Os cachimbos são parte de uma complexa rede de comércio e intercâmbio cultural ligada à
produção e ao consumo de tabaco, que se iniciou no século XVI e conectou Europa, América e
África. Em uma sequência de trocas, idas e vindas, o tabaco e os cachimbos difundiram-se como
parte da expansão do capitalismo. Em uma rede de comércio e influência transatlântica, os
cachimbos foram levados da América, ainda nos primeiros anos de colonização, para o
continente europeu. Paralelamente, o tabaco produzido nas colônias americanas e os cachimbos
europeus foram usados como moeda de troca para a obtenção de escravos. Na África, como a
Europa, o gosto pelo tabaco expandiu-se com uma velocidade impressionante.

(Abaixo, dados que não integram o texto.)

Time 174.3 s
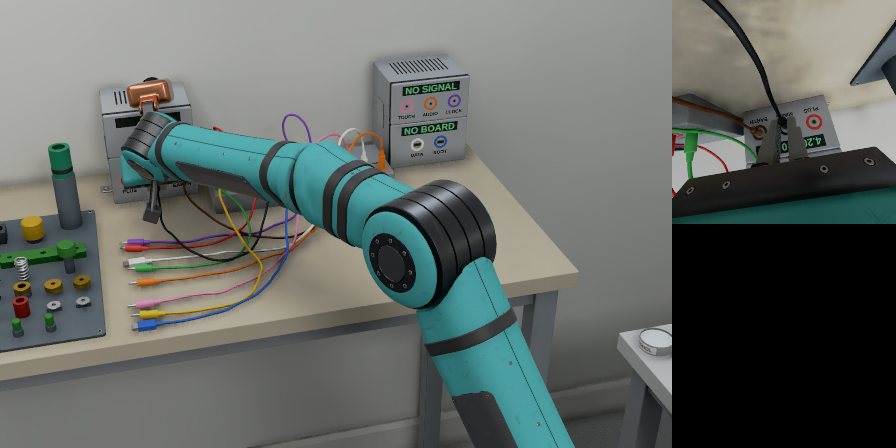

Além disso, no
caso dos cativos, o interesse pelo tabaco foi incitado nos navios negreiros, onde eram distribuídos
cachimbos e tabaco.98

Os cachimbos de barro, ao contrário dos de caulim, estiveram limitados a produção e comércio


locais na África Subsaariana, Estudos Unidos e Brasil. As técnicas empregadas em sua
manufatura foram a moldagem e a modelagem. A primeira consiste no emprego de uma forma de
duas partes na produção das peças (da mesma forma que se faziam os de caulim), enquanto a
outra se vale predominantemente das próprias mãos do artesão. No caso do Brasil, os cachimbos
de barro encontrados em coleções e nas escavações arqueológicas são majoritariamente feitos a
partir de moldes. Nas coleções analisadas de cachimbos de Minas Gerais a grande maioria dos
artefatos inteiros e fragmentos tinham sido produzidos por moldagem (ver Tabela 1).

98HANDLER, Jerome. “The Middle Passage and the Material Culture of Captive Africans”. Slavery and Abolition
.Vol. 30, n. 1., p. 1–26, 2009.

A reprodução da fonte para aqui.